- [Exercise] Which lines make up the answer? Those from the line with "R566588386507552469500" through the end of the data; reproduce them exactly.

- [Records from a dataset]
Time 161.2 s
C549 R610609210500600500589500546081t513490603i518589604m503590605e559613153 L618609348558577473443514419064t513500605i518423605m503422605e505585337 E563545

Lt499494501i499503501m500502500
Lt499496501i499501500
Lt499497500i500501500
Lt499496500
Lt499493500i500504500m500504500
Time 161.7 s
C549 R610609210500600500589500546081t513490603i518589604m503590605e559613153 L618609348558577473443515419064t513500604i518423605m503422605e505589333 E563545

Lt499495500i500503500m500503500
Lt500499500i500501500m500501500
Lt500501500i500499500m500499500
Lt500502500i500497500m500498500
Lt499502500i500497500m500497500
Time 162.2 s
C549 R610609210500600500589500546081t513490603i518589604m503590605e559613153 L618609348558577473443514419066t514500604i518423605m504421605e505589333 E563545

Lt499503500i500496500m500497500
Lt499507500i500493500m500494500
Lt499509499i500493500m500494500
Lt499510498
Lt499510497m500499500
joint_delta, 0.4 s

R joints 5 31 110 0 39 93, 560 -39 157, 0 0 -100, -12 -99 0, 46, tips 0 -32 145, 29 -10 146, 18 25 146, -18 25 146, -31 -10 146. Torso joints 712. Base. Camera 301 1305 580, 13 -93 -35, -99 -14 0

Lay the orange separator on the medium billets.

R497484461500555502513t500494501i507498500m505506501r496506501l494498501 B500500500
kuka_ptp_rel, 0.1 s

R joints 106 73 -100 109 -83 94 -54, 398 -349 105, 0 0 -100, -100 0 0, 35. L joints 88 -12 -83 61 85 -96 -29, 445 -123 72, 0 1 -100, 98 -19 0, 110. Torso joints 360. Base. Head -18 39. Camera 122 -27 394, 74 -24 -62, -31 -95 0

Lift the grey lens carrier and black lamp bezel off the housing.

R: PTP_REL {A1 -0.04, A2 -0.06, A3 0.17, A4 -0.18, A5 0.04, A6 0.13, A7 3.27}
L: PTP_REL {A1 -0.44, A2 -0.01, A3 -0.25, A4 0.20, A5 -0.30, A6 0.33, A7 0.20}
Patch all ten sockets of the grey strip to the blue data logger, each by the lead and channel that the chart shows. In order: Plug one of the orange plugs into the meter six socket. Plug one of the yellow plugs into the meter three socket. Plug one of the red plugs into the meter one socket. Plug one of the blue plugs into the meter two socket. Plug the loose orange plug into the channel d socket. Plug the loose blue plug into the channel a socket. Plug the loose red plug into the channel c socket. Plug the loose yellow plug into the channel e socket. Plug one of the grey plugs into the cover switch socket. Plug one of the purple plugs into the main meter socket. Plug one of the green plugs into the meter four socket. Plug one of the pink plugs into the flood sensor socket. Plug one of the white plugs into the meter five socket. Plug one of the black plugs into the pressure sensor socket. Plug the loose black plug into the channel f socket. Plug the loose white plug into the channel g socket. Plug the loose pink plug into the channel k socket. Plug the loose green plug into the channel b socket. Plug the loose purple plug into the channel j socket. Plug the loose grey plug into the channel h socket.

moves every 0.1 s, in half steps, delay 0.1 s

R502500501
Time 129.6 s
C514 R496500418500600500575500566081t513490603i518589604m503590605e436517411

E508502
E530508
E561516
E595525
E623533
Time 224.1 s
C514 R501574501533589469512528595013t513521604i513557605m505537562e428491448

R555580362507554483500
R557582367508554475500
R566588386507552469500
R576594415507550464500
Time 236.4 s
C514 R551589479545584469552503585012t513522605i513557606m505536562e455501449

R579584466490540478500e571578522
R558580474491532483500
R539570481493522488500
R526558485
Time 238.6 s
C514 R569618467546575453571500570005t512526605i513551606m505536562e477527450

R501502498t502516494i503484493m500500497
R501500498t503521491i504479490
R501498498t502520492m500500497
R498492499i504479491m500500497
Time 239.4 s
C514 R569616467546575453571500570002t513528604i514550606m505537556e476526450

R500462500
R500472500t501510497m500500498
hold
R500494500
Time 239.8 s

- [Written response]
R566588386507552469500
R576594415507550464500
Time 236.4 s
C514 R551589479545584469552503585012t513522605i513557606m505536562e455501449

R579584466490540478500e571578522
R558580474491532483500
R539570481493522488500
R526558485
Time 238.6 s
C514 R569618467546575453571500570005t512526605i513551606m505536562e477527450

R501502498t502516494i503484493m500500497
R501500498t503521491i504479490
R501498498t502520492m500500497
R498492499i504479491m500500497
Time 239.4 s
C514 R569616467546575453571500570002t513528604i514550606m505537556e476526450

R500462500
R500472500t501510497m500500498
hold
R500494500
Time 239.8 s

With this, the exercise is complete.